Xenophobia widespread among German youth

Xenophobia widespread among German youth
A rally in Berlin for far-right youth centre in 2008. Photo: DPA
A new study released this week shows xenophobic attitudes are widespread among German youth and many of the country’s teenagers have far-right extremist and anti-Semitic leanings.

German Interior Minister Wolfgang Schäuble said he was “shocked” by the findings of a survey on youth violence, even though the survey showed it to be on the decline.

Presented by Christian Pfeiffer from Lower Saxony’s institute for criminology, the study found 14.4 percent – or roughly one in seven of the German 15-year-olds surveyed – held strongly xenophobic views. Nearly five percent of the boys and 2.6 percent of the girls even admitted to belonging to a far-right extremist group.

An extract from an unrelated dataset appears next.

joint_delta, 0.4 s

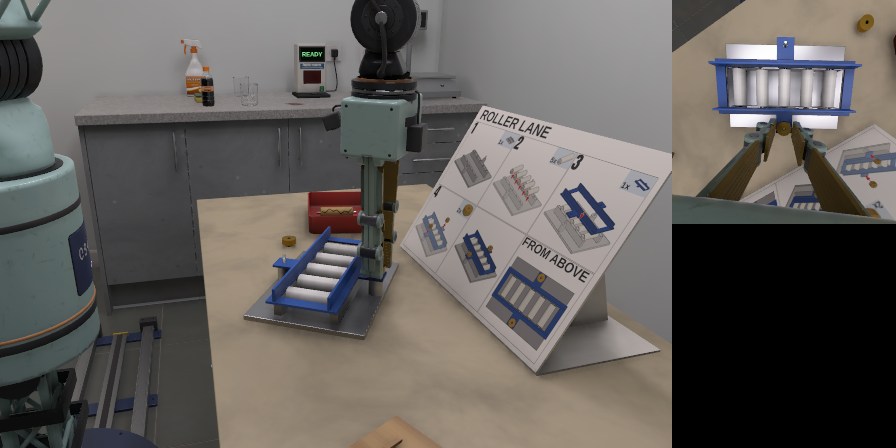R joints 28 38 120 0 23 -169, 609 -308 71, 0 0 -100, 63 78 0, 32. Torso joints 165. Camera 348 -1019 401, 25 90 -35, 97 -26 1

“This has to wake us up to the fact that a higher percentage of boys in west and east Germany have been pulled into the wake of the far-right,” Pfeiffer said at a press conference in Berlin on Tuesday.

Almost a third of German youth agreed with the statement: “There are too many foreigners in Germany.” And nearly 40 percent believed most foreigners were criminals.

More than five percent of those surveyed showed strongly anti-Semitic attitudes.

The study polled some 45,000 youths with an average age of 15 in 2007 and 2008 across Germany.